In the Laws case, supra, the state had paid into court the full amount of the judgment, at which time the state indicated that it was reserving the right to appeal. The state then took possession of the property condemned. The money, at the time of the decision, was still in the depository of the court. The problem presented was to determine whether or not the state, by paying into court the amount of the award, plus costs, and by taking possession of the property, waived its appeal. The court held that the appeal should be dismissed and stated:
“Under the statute, either party may appeal. No appeal by the property owner shall operate to prevent the state from taking possession of the property pending such appeal, if the amount of the award shall have been paid into court. The state, on the other hand, cannot take possession of the property and also wage an appeal from the judgment on the verdict. In order to take possession of the property, it must first accept the award of the jury and pay it into court for the benefit of the owner; as soon as it does so, it waives its right of appeal. The state ‘cannot have its cake and eat it too.’

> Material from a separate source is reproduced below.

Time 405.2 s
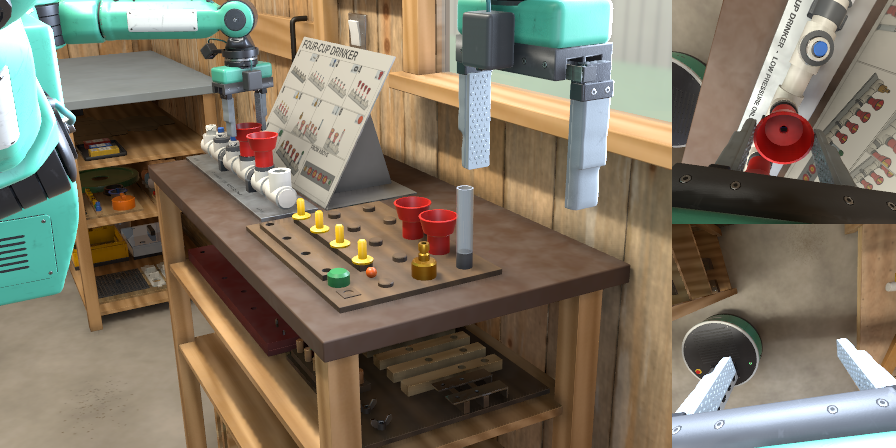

“The state, in this case, has paid the amount of the award, plus costs, into court and has taken possession of the property. By doing so, it has accepted the award of the jury. The issue of ‘the propriety and justness of the amount of damage’ is no longer an issue. The question is moot.” State v. Laws, supra, 318 P.2d at page 322.
The state was given the option under A.R.S. § 12-1127 of retaining possession of the land taken and paying the judgment or of returning the land taken to the landowner and preserving its right to appeal. It chose to remain in possession and deprive the landowner of a portion of his land and the state is now bound by the choice made.
I would grant the motion to dismiss the appeal.
STRUCKMEYER, J., concurs in this dissent.